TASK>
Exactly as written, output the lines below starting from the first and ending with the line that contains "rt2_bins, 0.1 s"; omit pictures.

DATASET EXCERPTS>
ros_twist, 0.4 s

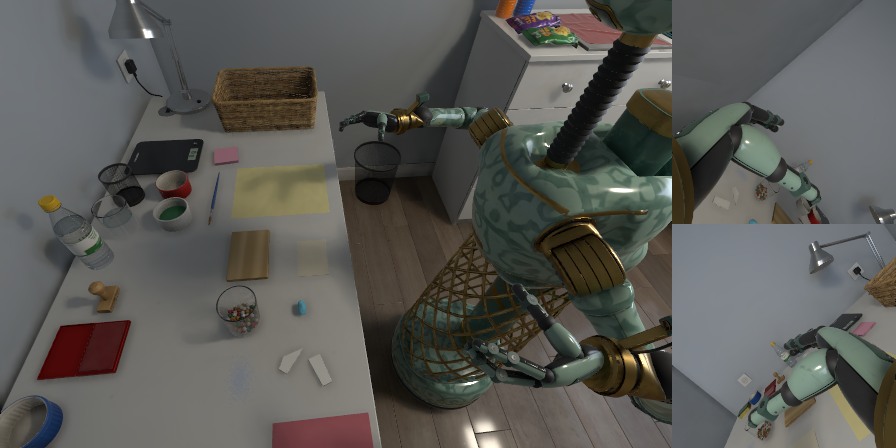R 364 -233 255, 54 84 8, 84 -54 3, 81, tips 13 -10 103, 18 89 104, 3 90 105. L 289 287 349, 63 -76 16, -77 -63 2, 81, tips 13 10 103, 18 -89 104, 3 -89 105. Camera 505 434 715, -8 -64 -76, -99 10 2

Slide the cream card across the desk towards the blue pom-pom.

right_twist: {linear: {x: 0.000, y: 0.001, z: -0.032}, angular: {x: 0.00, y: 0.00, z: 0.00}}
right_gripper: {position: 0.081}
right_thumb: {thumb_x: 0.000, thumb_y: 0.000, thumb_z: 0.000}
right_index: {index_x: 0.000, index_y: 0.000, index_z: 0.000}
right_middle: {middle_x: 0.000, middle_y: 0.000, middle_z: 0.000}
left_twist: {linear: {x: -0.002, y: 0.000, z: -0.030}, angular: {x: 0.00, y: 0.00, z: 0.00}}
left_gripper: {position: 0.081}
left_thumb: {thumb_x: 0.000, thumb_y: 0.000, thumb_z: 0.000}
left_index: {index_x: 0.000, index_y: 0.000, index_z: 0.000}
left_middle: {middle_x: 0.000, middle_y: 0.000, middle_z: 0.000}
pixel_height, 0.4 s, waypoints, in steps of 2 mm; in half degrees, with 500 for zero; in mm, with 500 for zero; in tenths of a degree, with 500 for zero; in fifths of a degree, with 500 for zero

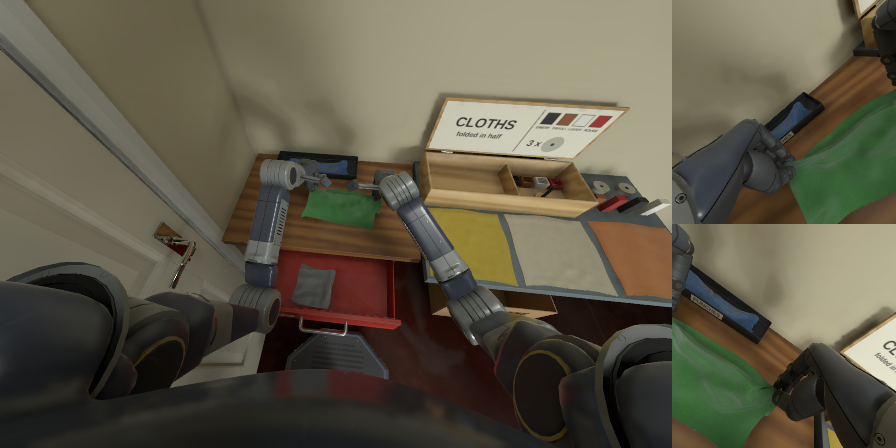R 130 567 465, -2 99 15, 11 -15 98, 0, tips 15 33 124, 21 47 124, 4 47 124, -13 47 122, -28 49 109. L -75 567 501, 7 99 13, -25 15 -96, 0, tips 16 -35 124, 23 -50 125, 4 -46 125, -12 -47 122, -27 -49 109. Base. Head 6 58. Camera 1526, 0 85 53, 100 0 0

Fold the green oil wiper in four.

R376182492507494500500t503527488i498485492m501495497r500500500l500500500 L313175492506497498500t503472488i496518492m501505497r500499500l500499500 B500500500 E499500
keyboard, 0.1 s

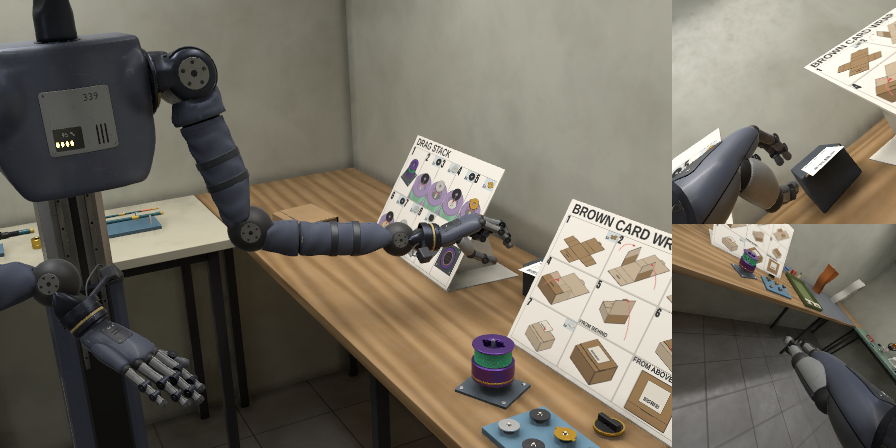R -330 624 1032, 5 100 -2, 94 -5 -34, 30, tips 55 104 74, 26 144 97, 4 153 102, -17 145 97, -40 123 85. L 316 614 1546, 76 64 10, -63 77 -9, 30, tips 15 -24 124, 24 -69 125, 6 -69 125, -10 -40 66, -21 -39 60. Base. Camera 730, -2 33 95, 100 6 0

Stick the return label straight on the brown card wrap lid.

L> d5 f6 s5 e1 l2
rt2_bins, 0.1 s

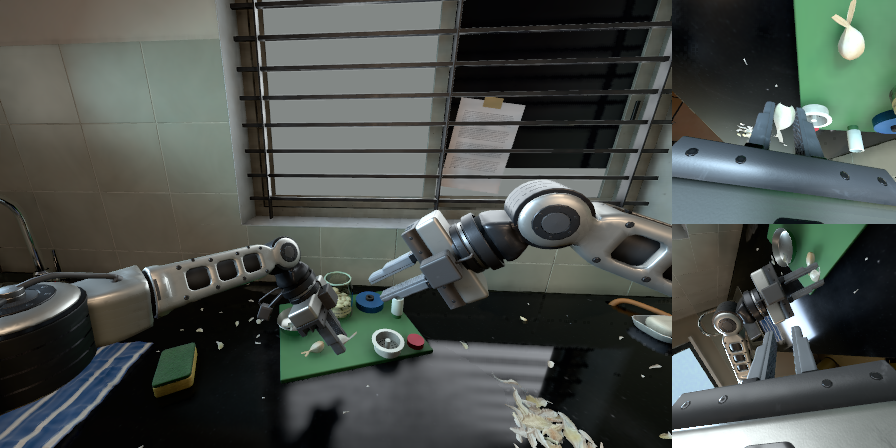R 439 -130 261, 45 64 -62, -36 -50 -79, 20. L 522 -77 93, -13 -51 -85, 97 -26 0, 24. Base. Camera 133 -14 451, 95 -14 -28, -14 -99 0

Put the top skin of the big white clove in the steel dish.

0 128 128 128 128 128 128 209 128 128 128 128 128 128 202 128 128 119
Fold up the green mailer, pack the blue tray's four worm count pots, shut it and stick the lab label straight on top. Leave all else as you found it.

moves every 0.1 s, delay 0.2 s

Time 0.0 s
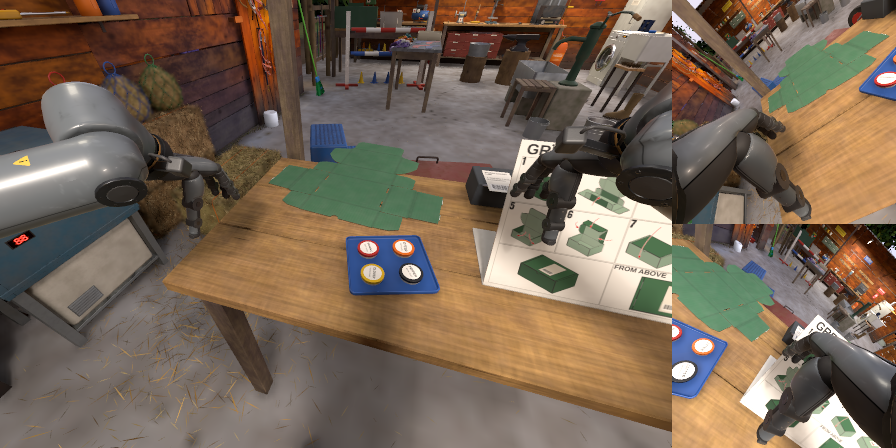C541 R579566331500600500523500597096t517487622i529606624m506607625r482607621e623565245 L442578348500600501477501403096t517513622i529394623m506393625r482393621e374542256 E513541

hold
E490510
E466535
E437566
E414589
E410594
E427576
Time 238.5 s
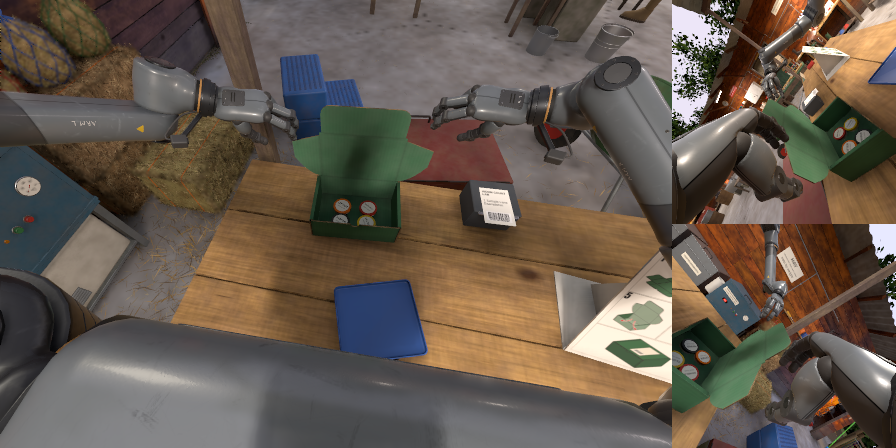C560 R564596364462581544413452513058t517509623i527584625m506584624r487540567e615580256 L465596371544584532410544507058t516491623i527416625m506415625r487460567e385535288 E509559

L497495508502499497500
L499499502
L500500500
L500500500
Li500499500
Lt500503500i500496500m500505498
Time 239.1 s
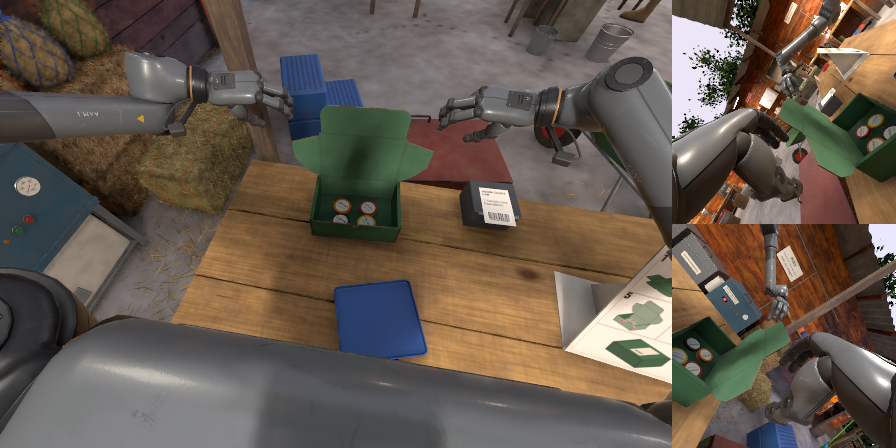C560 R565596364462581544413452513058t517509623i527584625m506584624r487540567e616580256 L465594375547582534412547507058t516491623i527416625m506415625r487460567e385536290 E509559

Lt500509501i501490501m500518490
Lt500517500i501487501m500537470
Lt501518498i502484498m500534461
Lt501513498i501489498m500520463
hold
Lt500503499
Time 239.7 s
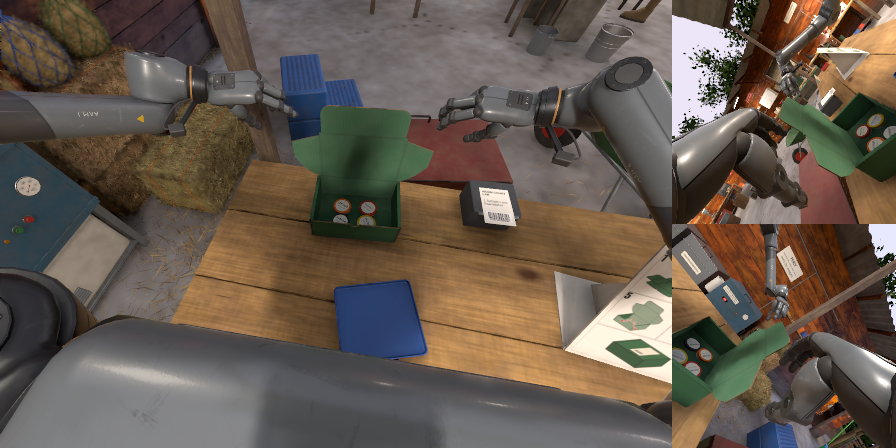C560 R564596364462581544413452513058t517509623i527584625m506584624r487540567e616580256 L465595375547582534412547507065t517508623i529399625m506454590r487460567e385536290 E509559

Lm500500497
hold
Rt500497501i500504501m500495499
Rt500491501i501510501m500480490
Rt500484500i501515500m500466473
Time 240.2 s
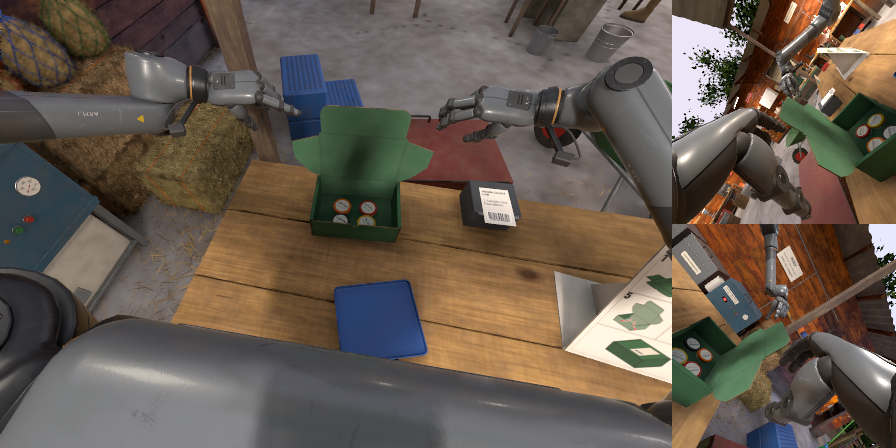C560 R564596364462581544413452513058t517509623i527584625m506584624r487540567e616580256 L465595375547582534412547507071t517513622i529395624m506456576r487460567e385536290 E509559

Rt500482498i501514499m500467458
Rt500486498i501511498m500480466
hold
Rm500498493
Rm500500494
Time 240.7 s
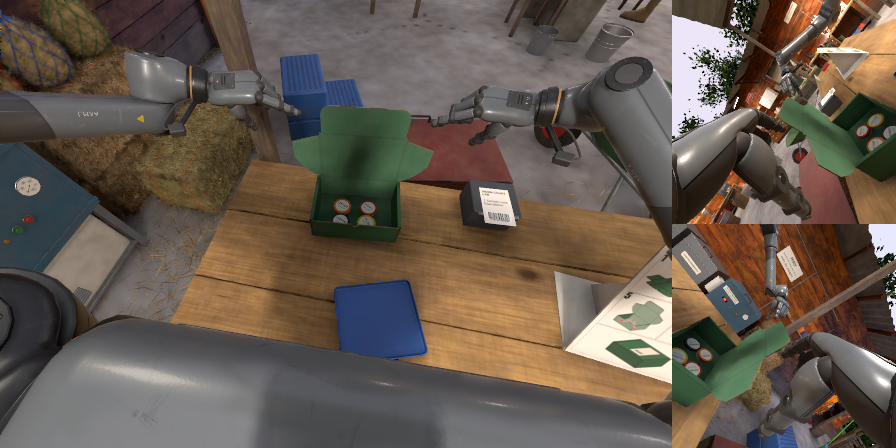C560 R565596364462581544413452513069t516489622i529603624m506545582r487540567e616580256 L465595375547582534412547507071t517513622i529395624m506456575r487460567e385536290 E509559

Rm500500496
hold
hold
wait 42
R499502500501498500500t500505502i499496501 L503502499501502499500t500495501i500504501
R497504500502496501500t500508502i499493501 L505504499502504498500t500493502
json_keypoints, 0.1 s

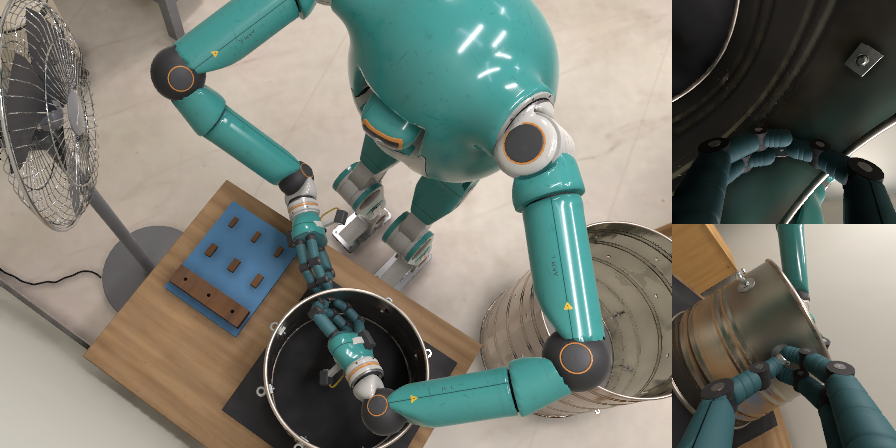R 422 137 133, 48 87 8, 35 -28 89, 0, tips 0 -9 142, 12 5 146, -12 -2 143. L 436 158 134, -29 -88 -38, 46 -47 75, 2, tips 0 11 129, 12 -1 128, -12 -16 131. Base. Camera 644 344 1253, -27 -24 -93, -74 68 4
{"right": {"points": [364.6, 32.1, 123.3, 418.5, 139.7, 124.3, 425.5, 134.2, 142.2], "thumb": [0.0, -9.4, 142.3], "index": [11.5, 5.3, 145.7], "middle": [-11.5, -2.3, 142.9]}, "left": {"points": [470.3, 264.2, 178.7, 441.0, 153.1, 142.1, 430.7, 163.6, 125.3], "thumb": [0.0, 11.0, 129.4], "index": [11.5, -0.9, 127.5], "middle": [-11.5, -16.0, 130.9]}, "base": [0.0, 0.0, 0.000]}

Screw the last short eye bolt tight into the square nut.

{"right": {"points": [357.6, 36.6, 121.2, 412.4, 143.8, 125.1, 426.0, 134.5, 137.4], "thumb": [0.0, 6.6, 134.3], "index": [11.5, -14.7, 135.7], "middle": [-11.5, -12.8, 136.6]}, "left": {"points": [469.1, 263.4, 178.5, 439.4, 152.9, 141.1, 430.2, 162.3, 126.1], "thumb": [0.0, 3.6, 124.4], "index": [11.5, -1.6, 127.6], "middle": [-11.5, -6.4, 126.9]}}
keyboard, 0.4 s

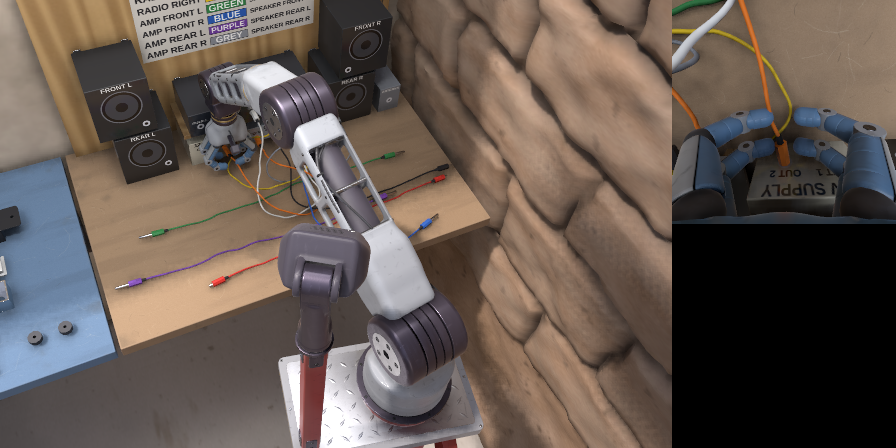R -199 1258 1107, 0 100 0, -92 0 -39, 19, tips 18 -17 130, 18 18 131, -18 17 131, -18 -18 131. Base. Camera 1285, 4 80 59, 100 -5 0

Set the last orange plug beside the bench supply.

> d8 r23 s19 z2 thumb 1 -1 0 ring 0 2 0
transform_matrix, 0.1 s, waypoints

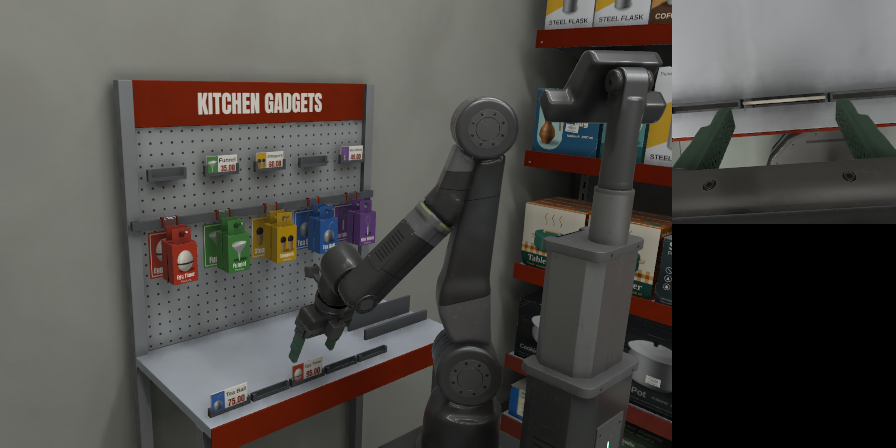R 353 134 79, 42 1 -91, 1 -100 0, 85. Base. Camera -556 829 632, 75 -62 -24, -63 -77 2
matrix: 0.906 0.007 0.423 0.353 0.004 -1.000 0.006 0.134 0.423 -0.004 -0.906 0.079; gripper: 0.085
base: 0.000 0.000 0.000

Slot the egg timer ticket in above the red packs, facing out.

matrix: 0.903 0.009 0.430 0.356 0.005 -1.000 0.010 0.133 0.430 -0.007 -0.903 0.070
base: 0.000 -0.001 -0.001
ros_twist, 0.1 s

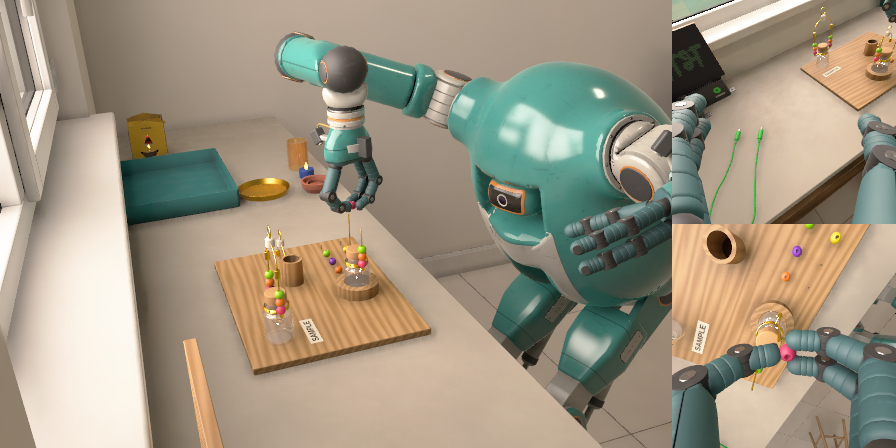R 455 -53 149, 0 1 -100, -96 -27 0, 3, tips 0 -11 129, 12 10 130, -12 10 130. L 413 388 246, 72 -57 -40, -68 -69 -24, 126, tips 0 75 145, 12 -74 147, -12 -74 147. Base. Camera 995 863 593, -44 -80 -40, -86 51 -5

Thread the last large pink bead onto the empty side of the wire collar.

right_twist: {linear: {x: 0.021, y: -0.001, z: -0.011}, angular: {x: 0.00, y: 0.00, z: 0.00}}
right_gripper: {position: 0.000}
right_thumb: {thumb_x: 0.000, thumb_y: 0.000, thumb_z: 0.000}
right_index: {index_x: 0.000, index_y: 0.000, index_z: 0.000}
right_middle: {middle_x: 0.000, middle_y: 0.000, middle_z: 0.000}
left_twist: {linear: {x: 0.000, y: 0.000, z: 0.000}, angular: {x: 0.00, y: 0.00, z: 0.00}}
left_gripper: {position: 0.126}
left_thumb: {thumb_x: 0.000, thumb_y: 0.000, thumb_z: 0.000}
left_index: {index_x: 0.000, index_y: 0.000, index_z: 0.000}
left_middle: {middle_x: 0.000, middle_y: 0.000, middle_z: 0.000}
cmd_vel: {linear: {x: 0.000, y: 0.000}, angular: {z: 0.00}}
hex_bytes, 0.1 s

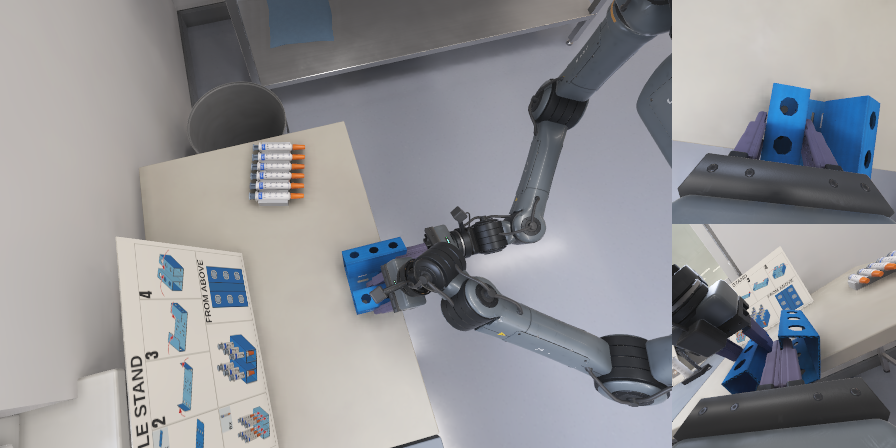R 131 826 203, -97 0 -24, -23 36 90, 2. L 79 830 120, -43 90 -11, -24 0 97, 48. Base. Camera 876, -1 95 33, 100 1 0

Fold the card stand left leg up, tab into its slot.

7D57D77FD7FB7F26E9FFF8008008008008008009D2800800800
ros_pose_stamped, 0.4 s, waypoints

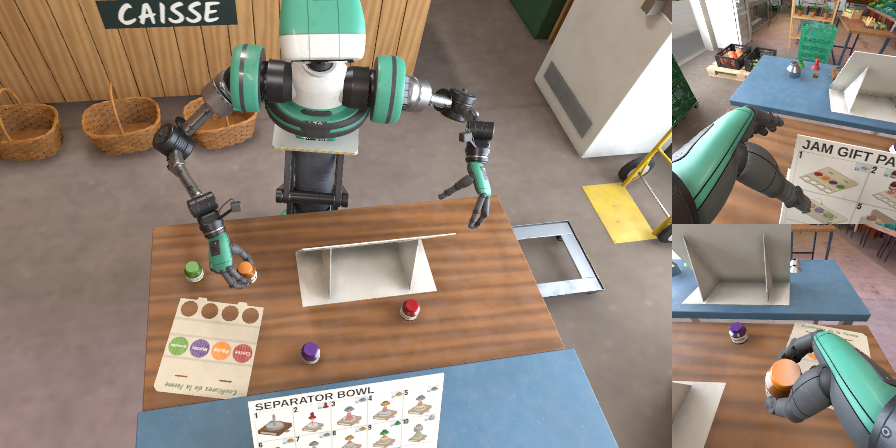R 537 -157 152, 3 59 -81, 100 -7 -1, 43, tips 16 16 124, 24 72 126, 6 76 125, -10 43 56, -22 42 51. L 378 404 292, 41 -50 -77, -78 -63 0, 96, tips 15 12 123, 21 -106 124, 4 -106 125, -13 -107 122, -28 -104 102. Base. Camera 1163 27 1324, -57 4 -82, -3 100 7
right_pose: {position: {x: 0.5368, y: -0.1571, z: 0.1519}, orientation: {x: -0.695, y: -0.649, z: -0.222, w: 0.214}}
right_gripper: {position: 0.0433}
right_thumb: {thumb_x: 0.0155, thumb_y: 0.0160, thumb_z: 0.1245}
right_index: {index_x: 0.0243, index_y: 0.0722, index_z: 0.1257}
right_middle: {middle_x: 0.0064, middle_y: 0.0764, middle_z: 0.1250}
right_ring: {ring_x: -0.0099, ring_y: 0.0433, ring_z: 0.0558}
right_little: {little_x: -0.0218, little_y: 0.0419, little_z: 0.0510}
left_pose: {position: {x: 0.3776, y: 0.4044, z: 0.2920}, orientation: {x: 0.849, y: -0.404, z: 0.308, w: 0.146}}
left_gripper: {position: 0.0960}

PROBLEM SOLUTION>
ros_twist, 0.4 s

R 364 -233 255, 54 84 8, 84 -54 3, 81, tips 13 -10 103, 18 89 104, 3 90 105. L 289 287 349, 63 -76 16, -77 -63 2, 81, tips 13 10 103, 18 -89 104, 3 -89 105. Camera 505 434 715, -8 -64 -76, -99 10 2

Slide the cream card across the desk towards the blue pom-pom.

right_twist: {linear: {x: 0.000, y: 0.001, z: -0.032}, angular: {x: 0.00, y: 0.00, z: 0.00}}
right_gripper: {position: 0.081}
right_thumb: {thumb_x: 0.000, thumb_y: 0.000, thumb_z: 0.000}
right_index: {index_x: 0.000, index_y: 0.000, index_z: 0.000}
right_middle: {middle_x: 0.000, middle_y: 0.000, middle_z: 0.000}
left_twist: {linear: {x: -0.002, y: 0.000, z: -0.030}, angular: {x: 0.00, y: 0.00, z: 0.00}}
left_gripper: {position: 0.081}
left_thumb: {thumb_x: 0.000, thumb_y: 0.000, thumb_z: 0.000}
left_index: {index_x: 0.000, index_y: 0.000, index_z: 0.000}
left_middle: {middle_x: 0.000, middle_y: 0.000, middle_z: 0.000}
pixel_height, 0.4 s, waypoints, in steps of 2 mm; in half degrees, with 500 for zero; in mm, with 500 for zero; in tenths of a degree, with 500 for zero; in fifths of a degree, with 500 for zero

R 130 567 465, -2 99 15, 11 -15 98, 0, tips 15 33 124, 21 47 124, 4 47 124, -13 47 122, -28 49 109. L -75 567 501, 7 99 13, -25 15 -96, 0, tips 16 -35 124, 23 -50 125, 4 -46 125, -12 -47 122, -27 -49 109. Base. Head 6 58. Camera 1526, 0 85 53, 100 0 0

Fold the green oil wiper in four.

R376182492507494500500t503527488i498485492m501495497r500500500l500500500 L313175492506497498500t503472488i496518492m501505497r500499500l500499500 B500500500 E499500
keyboard, 0.1 s

R -330 624 1032, 5 100 -2, 94 -5 -34, 30, tips 55 104 74, 26 144 97, 4 153 102, -17 145 97, -40 123 85. L 316 614 1546, 76 64 10, -63 77 -9, 30, tips 15 -24 124, 24 -69 125, 6 -69 125, -10 -40 66, -21 -39 60. Base. Camera 730, -2 33 95, 100 6 0

Stick the return label straight on the brown card wrap lid.

L> d5 f6 s5 e1 l2
rt2_bins, 0.1 s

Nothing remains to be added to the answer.